Case 6 — gevinst-leddet antar utbredt modenhet (unsupported assumption)

  • Axis: argument-integritet · Check: C2 · Severity: REWORK
  • Cold-read defect: The promised payoff of the Champions model leans on an unstated assumption that the surrounding organisation is mature enough to use a Champion well (clear mandate, time allocation, leadership backing). The frozen page asserts the gevinst as if it follows automatically; the cold reader sees an un-earned premise standing between the model and its benefit.
  • Fasit / direction: Establish or hedge the maturity assumption the payoff depends on — name the conditions under which the gevinst holds, or mark it conditional. A load-bearing assumption left unstated under the payoff is REWORK (it weakens the case rather than defeating it outright).

Expected aggregate (what a correct run looks like)

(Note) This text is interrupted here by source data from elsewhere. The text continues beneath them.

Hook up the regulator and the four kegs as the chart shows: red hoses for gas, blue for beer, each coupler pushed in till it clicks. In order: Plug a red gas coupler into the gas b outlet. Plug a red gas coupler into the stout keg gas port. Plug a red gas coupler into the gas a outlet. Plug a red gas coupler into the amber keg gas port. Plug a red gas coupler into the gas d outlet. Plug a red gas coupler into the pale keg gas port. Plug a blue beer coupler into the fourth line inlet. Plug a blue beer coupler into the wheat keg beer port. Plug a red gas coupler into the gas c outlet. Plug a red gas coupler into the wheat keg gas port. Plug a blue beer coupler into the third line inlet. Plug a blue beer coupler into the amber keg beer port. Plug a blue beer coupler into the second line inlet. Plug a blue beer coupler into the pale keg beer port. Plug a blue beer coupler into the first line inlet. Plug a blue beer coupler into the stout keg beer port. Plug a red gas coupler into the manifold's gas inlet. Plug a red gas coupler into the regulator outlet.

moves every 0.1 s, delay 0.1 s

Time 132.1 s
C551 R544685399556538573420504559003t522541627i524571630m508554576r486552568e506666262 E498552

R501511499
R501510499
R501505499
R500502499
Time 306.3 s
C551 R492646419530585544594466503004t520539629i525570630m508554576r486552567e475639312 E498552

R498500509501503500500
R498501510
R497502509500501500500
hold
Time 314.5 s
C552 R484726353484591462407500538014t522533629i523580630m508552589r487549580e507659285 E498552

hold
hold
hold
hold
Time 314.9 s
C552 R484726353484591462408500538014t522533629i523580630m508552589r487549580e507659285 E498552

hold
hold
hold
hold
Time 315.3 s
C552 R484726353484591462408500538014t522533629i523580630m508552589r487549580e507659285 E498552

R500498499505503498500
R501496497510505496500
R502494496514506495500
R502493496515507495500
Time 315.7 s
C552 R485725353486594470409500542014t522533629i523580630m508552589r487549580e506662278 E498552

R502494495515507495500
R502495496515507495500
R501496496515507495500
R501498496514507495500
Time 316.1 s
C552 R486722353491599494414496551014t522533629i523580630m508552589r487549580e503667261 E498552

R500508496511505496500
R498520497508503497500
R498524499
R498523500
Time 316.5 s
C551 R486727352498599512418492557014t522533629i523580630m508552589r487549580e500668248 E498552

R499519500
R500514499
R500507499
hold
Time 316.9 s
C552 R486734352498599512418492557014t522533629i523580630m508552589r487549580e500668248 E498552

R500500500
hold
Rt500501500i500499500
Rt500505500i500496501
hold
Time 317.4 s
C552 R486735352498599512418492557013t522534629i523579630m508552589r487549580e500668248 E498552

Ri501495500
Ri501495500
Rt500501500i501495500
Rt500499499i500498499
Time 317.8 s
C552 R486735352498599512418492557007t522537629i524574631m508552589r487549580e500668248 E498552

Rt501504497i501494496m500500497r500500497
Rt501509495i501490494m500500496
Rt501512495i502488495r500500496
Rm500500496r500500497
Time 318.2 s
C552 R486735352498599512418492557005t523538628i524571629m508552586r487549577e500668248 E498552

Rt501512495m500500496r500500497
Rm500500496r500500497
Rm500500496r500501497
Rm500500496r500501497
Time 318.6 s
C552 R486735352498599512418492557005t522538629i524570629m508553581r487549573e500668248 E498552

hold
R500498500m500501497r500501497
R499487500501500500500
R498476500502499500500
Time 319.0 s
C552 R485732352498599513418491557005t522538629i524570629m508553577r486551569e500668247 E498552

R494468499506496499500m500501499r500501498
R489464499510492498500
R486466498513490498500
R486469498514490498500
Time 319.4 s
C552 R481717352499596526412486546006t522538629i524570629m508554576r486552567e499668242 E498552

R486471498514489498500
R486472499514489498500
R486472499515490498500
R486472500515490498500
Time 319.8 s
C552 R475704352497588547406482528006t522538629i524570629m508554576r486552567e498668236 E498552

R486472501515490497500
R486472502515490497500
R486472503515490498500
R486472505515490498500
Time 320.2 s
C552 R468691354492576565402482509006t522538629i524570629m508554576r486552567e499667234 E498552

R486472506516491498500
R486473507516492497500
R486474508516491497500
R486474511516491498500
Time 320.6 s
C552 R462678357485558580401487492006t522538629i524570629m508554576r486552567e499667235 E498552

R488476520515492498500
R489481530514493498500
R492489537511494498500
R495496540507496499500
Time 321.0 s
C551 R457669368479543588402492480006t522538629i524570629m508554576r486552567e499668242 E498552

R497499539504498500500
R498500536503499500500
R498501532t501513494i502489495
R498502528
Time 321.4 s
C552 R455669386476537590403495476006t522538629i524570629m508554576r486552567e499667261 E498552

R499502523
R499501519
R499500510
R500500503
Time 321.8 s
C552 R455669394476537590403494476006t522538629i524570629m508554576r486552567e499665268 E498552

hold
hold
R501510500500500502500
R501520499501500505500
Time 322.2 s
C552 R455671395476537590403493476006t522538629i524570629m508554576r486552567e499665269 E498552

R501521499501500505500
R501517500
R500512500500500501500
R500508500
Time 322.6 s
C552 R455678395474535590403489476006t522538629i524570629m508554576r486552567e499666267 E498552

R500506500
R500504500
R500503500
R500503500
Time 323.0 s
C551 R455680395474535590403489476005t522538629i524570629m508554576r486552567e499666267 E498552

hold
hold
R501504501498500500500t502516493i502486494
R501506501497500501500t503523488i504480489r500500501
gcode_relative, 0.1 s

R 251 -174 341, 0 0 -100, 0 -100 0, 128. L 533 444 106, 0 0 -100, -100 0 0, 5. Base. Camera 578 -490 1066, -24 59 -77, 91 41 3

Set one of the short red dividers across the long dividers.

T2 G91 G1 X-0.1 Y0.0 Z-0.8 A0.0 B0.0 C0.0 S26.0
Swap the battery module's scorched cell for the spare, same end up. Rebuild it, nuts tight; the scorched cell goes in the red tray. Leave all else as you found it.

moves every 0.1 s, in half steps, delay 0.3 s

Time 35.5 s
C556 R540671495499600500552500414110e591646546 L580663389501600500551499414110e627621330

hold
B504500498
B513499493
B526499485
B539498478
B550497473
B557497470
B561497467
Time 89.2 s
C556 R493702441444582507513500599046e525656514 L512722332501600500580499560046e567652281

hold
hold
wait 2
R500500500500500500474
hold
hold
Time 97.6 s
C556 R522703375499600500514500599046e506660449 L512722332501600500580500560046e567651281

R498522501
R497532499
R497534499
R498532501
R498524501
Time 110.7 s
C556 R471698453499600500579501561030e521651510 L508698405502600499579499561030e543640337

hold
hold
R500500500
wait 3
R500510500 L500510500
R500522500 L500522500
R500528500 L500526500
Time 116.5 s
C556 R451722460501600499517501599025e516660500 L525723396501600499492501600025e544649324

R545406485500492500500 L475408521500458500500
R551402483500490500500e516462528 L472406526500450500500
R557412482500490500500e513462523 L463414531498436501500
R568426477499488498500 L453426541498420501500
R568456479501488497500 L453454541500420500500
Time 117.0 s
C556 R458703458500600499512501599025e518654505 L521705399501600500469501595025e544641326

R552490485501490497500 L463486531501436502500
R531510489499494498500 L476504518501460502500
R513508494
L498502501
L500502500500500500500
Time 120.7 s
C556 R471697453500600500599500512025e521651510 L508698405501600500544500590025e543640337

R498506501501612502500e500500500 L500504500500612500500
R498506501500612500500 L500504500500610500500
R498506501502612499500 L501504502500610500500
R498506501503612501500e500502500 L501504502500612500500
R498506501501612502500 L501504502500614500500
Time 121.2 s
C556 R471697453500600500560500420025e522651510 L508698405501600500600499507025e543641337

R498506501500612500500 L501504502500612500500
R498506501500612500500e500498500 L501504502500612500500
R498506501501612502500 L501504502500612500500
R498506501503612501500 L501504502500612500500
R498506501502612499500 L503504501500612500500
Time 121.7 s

  • Total flags: 6 (well within the ≤8 cap — no suppression needed).
  • By check: C1 = 1 (Case 3) · C2 = 2 (Cases 1, 6) · C3 = 1 (Case 5) · C4 = 1 (Case 4) · C5 = 1 (Case 2).
  • By severity: BLOCK = 3 (Cases 1, 2, 5 — unsupported pivot premise, unanswered small-org objection, premise/recommendation contradiction) · REWORK = 3 (Cases 3, 4, 6) · NICE = 0.
  • All six are argument blind spots: none is a craft defect (editorial- reviewer's domain), a language defect (language-reviewer), a factual error (fact-reviewer), or a resonance miss (persona-reviewer). The in-session gates passed the draft on every one of those axes — and still the argument did not hold, because they read it through the session's framing. The cold read is the quantified case for the gate.

A run that reproduces ~these six directions, on the one argument-integritet axis, with ~these severities, is comparable to the cold adversarial read the gate is built to deliver. Exact wording is the editor's; the agent returns direction, not rewritten copy.

Calibration boundary

Whether the agent's live flags truly match this fasit is judged by the operator ([OPERATØR]), not self-certified here. This fixture is the calibration target, the same way editorial-reviewer-cases.md, persona-reviewer-cases.md, and fact-checker-cases.md are fasits for their agents.

Live-run note. A live run on the frozen Del 4 draft requires (a) a Claude Code session reload — a freshly added agent is not invokable until the plugin agent set is rebuilt at session start — and (b) a genuinely cold invocation (an isolated context with no drafting-session history, changelog, scope list, or pivot narrative reaching the agent). Until both hold, this fixture is the gold-standard of record.